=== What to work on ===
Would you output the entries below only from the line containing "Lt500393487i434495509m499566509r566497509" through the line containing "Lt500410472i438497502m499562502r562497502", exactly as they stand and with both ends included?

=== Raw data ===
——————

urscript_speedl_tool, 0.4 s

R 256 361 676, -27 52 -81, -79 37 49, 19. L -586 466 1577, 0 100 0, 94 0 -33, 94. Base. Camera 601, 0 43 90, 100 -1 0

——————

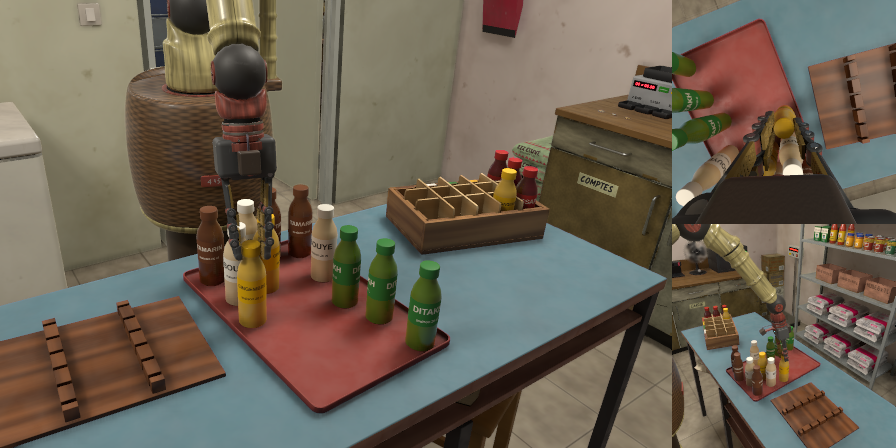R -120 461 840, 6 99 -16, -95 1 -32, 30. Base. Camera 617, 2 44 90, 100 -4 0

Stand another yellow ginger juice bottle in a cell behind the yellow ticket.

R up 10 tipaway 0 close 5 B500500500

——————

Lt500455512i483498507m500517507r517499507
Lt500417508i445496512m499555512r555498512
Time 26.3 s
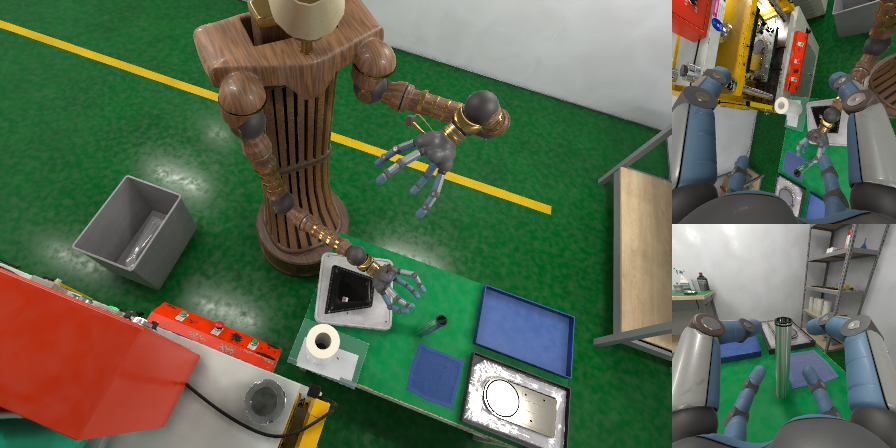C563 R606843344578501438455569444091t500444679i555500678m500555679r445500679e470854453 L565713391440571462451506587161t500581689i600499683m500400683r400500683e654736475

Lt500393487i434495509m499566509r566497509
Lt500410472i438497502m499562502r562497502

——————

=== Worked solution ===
Lt500393487i434495509m499566509r566497509
Lt500410472i438497502m499562502r562497502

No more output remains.